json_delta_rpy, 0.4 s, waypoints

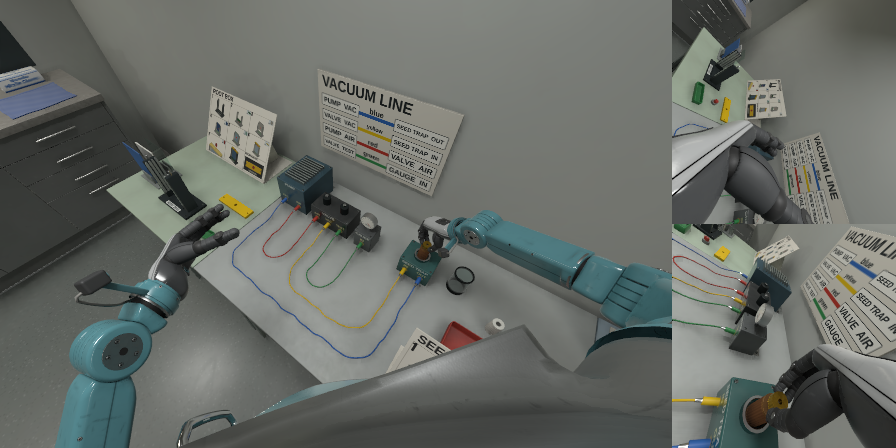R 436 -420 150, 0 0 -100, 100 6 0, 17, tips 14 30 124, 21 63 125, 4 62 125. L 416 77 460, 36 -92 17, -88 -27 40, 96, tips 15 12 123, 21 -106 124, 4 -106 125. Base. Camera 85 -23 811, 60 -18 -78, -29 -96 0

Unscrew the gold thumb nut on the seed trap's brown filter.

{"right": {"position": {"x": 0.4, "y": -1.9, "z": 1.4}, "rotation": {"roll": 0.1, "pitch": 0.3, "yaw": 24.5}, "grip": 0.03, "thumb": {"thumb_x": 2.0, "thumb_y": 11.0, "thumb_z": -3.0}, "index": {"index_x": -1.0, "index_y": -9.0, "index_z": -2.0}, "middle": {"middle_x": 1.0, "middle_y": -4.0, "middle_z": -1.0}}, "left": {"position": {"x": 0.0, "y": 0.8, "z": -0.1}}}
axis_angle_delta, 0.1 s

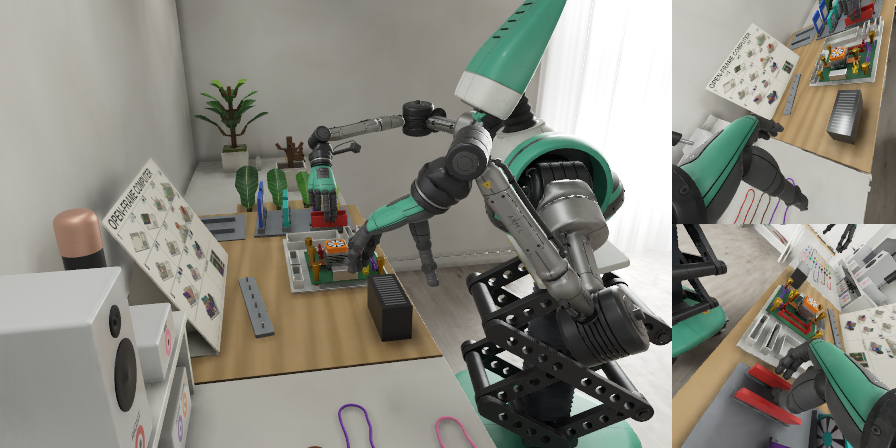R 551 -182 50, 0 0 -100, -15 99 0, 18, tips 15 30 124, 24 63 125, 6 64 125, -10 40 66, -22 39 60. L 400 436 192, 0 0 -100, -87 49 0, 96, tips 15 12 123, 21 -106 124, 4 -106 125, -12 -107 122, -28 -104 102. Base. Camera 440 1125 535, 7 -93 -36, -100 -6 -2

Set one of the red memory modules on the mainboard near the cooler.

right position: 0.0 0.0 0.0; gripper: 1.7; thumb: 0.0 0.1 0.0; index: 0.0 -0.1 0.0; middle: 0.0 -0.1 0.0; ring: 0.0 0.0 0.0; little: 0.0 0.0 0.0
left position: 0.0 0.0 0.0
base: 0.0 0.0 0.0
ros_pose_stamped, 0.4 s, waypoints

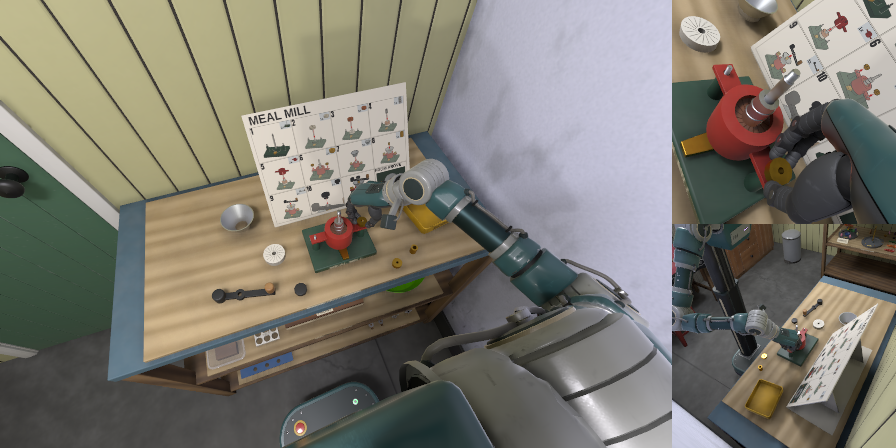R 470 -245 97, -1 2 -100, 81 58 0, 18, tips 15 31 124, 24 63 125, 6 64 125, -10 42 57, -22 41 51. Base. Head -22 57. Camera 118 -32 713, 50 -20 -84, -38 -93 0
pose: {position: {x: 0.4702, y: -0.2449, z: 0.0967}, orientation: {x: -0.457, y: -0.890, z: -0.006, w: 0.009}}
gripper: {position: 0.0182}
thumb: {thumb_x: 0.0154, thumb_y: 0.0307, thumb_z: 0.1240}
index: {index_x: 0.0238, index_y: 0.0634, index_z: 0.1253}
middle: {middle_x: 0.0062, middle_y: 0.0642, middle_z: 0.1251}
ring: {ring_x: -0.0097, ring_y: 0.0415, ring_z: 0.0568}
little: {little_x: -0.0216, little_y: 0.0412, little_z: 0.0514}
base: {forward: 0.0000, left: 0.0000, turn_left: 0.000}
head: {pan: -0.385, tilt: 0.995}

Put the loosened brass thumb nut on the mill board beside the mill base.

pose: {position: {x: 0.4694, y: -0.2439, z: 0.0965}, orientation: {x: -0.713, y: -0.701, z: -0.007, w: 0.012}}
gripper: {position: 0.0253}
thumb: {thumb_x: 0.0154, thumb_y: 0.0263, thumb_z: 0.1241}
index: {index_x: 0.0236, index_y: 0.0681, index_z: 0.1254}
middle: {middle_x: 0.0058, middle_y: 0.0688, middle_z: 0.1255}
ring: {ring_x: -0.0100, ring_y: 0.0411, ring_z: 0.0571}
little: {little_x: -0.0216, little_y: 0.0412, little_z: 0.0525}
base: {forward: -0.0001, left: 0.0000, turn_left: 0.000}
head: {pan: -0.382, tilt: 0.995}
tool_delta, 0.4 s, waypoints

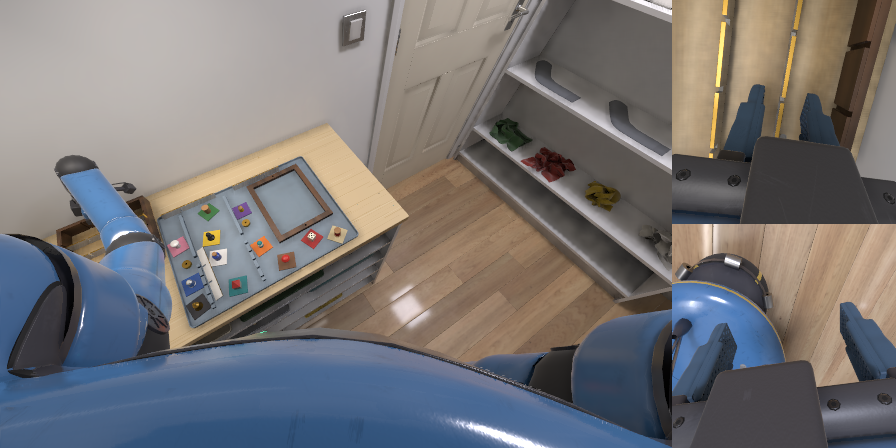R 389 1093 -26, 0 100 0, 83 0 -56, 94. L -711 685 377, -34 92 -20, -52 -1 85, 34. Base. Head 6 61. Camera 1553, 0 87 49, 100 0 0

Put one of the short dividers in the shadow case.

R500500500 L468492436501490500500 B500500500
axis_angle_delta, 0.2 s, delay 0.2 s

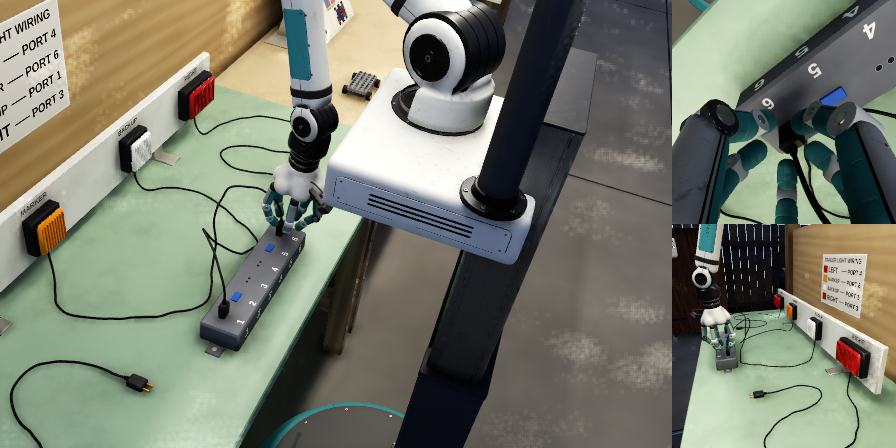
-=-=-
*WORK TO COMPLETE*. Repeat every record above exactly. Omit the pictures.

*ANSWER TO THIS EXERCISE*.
json_delta_rpy, 0.4 s, waypoints

R 436 -420 150, 0 0 -100, 100 6 0, 17, tips 14 30 124, 21 63 125, 4 62 125. L 416 77 460, 36 -92 17, -88 -27 40, 96, tips 15 12 123, 21 -106 124, 4 -106 125. Base. Camera 85 -23 811, 60 -18 -78, -29 -96 0

Unscrew the gold thumb nut on the seed trap's brown filter.

{"right": {"position": {"x": 0.4, "y": -1.9, "z": 1.4}, "rotation": {"roll": 0.1, "pitch": 0.3, "yaw": 24.5}, "grip": 0.03, "thumb": {"thumb_x": 2.0, "thumb_y": 11.0, "thumb_z": -3.0}, "index": {"index_x": -1.0, "index_y": -9.0, "index_z": -2.0}, "middle": {"middle_x": 1.0, "middle_y": -4.0, "middle_z": -1.0}}, "left": {"position": {"x": 0.0, "y": 0.8, "z": -0.1}}}
axis_angle_delta, 0.1 s

R 551 -182 50, 0 0 -100, -15 99 0, 18, tips 15 30 124, 24 63 125, 6 64 125, -10 40 66, -22 39 60. L 400 436 192, 0 0 -100, -87 49 0, 96, tips 15 12 123, 21 -106 124, 4 -106 125, -12 -107 122, -28 -104 102. Base. Camera 440 1125 535, 7 -93 -36, -100 -6 -2

Set one of the red memory modules on the mainboard near the cooler.

right position: 0.0 0.0 0.0; gripper: 1.7; thumb: 0.0 0.1 0.0; index: 0.0 -0.1 0.0; middle: 0.0 -0.1 0.0; ring: 0.0 0.0 0.0; little: 0.0 0.0 0.0
left position: 0.0 0.0 0.0
base: 0.0 0.0 0.0
ros_pose_stamped, 0.4 s, waypoints

R 470 -245 97, -1 2 -100, 81 58 0, 18, tips 15 31 124, 24 63 125, 6 64 125, -10 42 57, -22 41 51. Base. Head -22 57. Camera 118 -32 713, 50 -20 -84, -38 -93 0
pose: {position: {x: 0.4702, y: -0.2449, z: 0.0967}, orientation: {x: -0.457, y: -0.890, z: -0.006, w: 0.009}}
gripper: {position: 0.0182}
thumb: {thumb_x: 0.0154, thumb_y: 0.0307, thumb_z: 0.1240}
index: {index_x: 0.0238, index_y: 0.0634, index_z: 0.1253}
middle: {middle_x: 0.0062, middle_y: 0.0642, middle_z: 0.1251}
ring: {ring_x: -0.0097, ring_y: 0.0415, ring_z: 0.0568}
little: {little_x: -0.0216, little_y: 0.0412, little_z: 0.0514}
base: {forward: 0.0000, left: 0.0000, turn_left: 0.000}
head: {pan: -0.385, tilt: 0.995}

Put the loosened brass thumb nut on the mill board beside the mill base.

pose: {position: {x: 0.4694, y: -0.2439, z: 0.0965}, orientation: {x: -0.713, y: -0.701, z: -0.007, w: 0.012}}
gripper: {position: 0.0253}
thumb: {thumb_x: 0.0154, thumb_y: 0.0263, thumb_z: 0.1241}
index: {index_x: 0.0236, index_y: 0.0681, index_z: 0.1254}
middle: {middle_x: 0.0058, middle_y: 0.0688, middle_z: 0.1255}
ring: {ring_x: -0.0100, ring_y: 0.0411, ring_z: 0.0571}
little: {little_x: -0.0216, little_y: 0.0412, little_z: 0.0525}
base: {forward: -0.0001, left: 0.0000, turn_left: 0.000}
head: {pan: -0.382, tilt: 0.995}
tool_delta, 0.4 s, waypoints

R 389 1093 -26, 0 100 0, 83 0 -56, 94. L -711 685 377, -34 92 -20, -52 -1 85, 34. Base. Head 6 61. Camera 1553, 0 87 49, 100 0 0

Put one of the short dividers in the shadow case.

R500500500 L468492436501490500500 B500500500
axis_angle_delta, 0.2 s, delay 0.2 s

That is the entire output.